What is Data Mining?
Large data sets have become available in many scientific disciplines due to advances in technology. Examples include medical imaging, bioinformatics, electronic health records, and remote sensing. As a result, there is an increasing interest in various scientific communities to explore the use of emerging data mining techniques for the analysis of these large data sets (see Grossman et al., 2001).Data mining is the semi-automatic discovery of patterns, associations, changes, anomalies, and statistically significant structures and events in data. Data mining is a powerful semi-automatic data analytics methodology. Like the field of statistics, data mining provides tools for extracting knowledge out of data. However, unlike classical statistics which is, data mining, and in particular “predictive analytics”, is focused mostly on predicting new data. Data mining has become popular in many applications, especially in business. To name a few examples:CapitalOne bank uses data mining to predict whether a loan applicant will default on the loan, given information about his/her demographics, credit history, type of loan, etc.
Netflix (the largest DVD-by-mail rental company) and Amazon.com use data mining to provide recommendations to their customers (“you might also be interested in ___”).
British law enforcement and intelligence agencies use data mining to look for data patterns that might point to developing crime trends or security threats
Facebook uses data mining to predict how active a user will be after 3 months.
Children's Hospital in Boston uses data mining to sift through emergency room patient records for detecting domestic abuse
Pandora (an Internet music radio offering customized music) chooses the next song to play using data mining algorithms.
Data Mining for Research
While data mining is useful in practice, it is also a powerful tool for testing existing theories and developing new models (Shmueli & Koppius, 2010).
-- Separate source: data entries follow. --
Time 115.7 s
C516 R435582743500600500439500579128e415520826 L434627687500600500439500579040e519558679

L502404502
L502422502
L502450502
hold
Many empirical research fields are monopolized by statistical methods for analyzing data, mostly due to the training of the researchers and the lack of knowledge of data mining. Yet, data mining offers a unique and complementary technology for deriving knowledge from data. Moreover, predictive analytics help bridge gaps between theoretical work and practice. For these reasons, data mining has an enormous potential to further research in engineering fields that have large datasets.
Data mining provides semi-automated algorithms that learn from historic data how to combine a set of input information (X variables) to accurately predict a response of interest (Y variable). Statistical models typically focus on quantifying the relationship in the sample, and inferring about the relationship in the population. In contrast, predictive analytics focus on predictive power and on how the relationship between the input information can predict new individual observations. Think of the difference between quantifying the relationship between the amount of smoking and the probability of cancer in a population (statistical methods), compared to predicting the probability of cancer for one or more individuals, given their smoking habits (predictive analytics). The two are different, and call for different modeling (Shmueli, 2010).
Data mining algorithms tend to be more data-driven; they “learn” from data with much less assumptions compared to statistical methods. With large datasets, such tools provide an opportunity for discovering new relationships; they are semi-automated; and they can be deployed in real-time on large amounts of data.
During the “data mining for engineering research” workshop, participants will
Understand the basics of data mining and its potential for engineering research
Comprehend the concept of predictive power (as opposed to statistical significance), and the difference between statistical modeling and predictive analytics
Learn and experiment with several popular data mining methods
Become familiar with a few data mining software tools
Introduction to data mining and predictive analytics (approach, concepts, applications)
Interactive data visualization
Prediction and Classification
Dimension reduction and pattern detection
Evaluating predictive power
The workshop is intended for graduate-level students and faculty who have taken at least one statistics course.
Grossman R L, Kamath C, Kegelmeyer P, Kumar V, & Namburu R (Eds.) (2001) Data Mining for Scientific and Engineering Applications. Series: Massive Computing, Vol. 2, Springer. ISBN: 978-1-4020-0033-1
Shmueli G, Patel N R, and Bruce P (2010) Data Mining for Business Intelligence: Concepts, Techniques, and Applications in Microsoft Office Excel with XLMiner, 2nd edition, John Wiley and Sons Inc., ISBN: 978-0-470-52682-8.
Shmueli G and Koppius O (2011) “Predictive Analytics in Information Systems Research”, MIS Quarterly, forthcoming.
Shmueli G (2010) “To Explain or To Predict?”, Statistical Science, vol 25(3) pp. 289-310.